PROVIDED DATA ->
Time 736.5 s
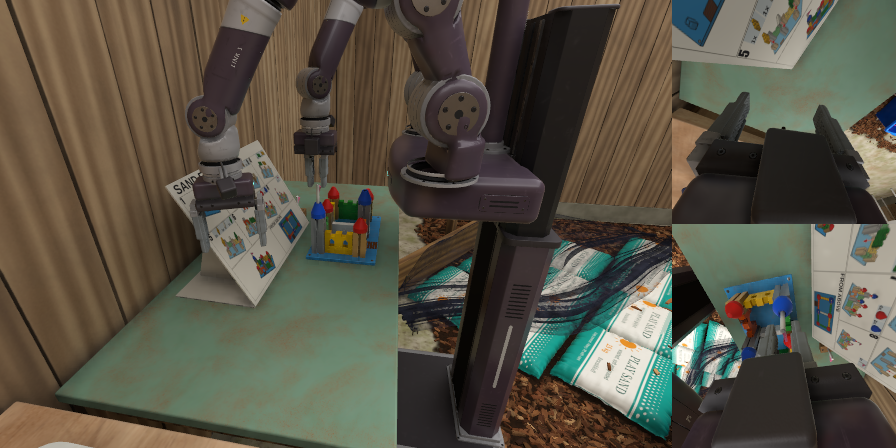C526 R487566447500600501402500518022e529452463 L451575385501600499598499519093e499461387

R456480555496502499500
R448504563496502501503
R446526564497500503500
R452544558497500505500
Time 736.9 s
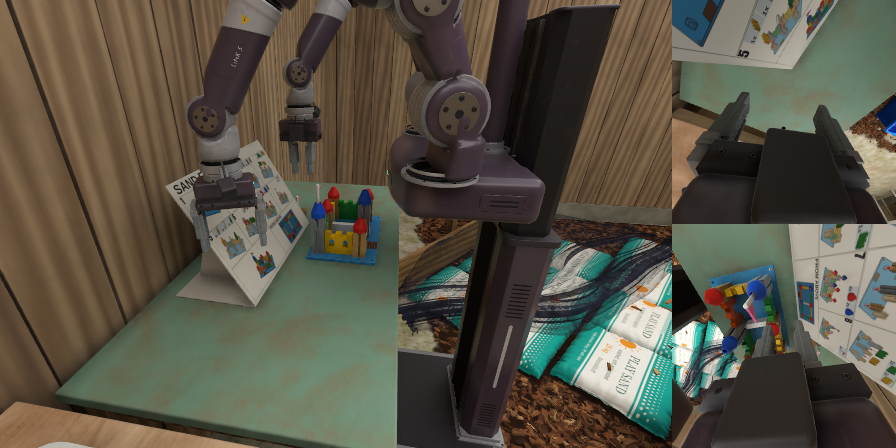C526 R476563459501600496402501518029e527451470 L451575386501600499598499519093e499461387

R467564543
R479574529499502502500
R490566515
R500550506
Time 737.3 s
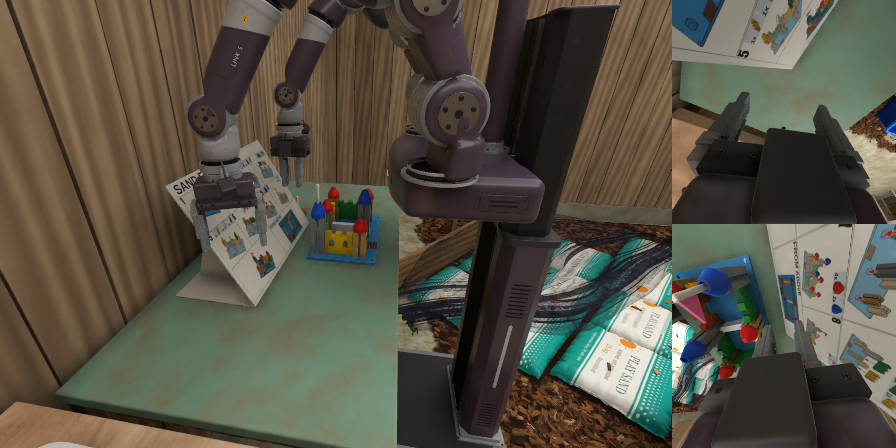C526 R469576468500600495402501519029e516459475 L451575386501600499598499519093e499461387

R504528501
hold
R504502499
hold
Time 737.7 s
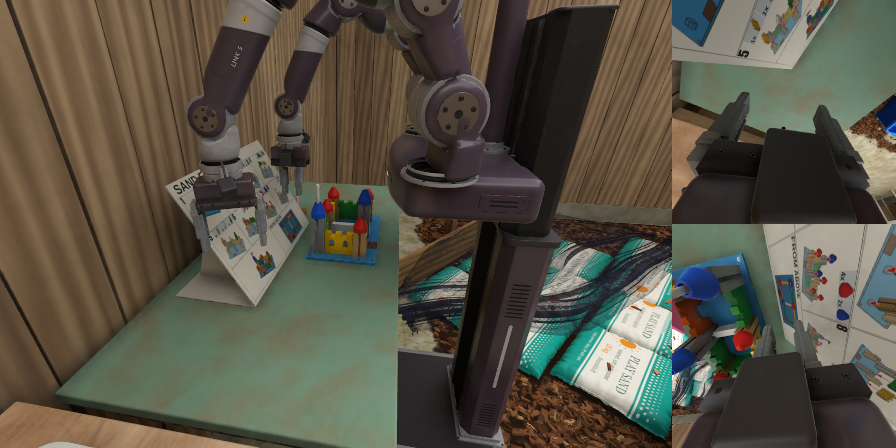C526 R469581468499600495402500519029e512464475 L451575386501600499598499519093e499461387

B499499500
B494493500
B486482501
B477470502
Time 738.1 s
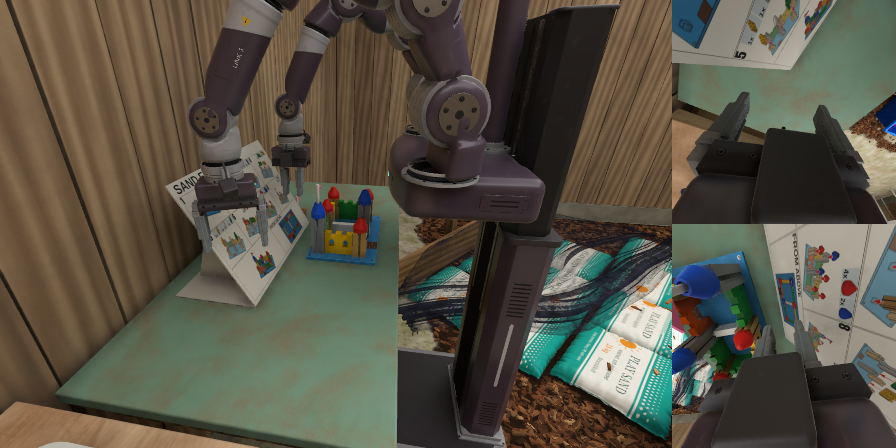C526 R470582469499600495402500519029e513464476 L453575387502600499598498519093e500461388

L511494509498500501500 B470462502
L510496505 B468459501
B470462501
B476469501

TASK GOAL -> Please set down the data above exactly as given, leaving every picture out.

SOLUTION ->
Time 736.5 s
C526 R487566447500600501402500518022e529452463 L451575385501600499598499519093e499461387

R456480555496502499500
R448504563496502501503
R446526564497500503500
R452544558497500505500
Time 736.9 s
C526 R476563459501600496402501518029e527451470 L451575386501600499598499519093e499461387

R467564543
R479574529499502502500
R490566515
R500550506
Time 737.3 s
C526 R469576468500600495402501519029e516459475 L451575386501600499598499519093e499461387

R504528501
hold
R504502499
hold
Time 737.7 s
C526 R469581468499600495402500519029e512464475 L451575386501600499598499519093e499461387

B499499500
B494493500
B486482501
B477470502
Time 738.1 s
C526 R470582469499600495402500519029e513464476 L453575387502600499598498519093e500461388

L511494509498500501500 B470462502
L510496505 B468459501
B470462501
B476469501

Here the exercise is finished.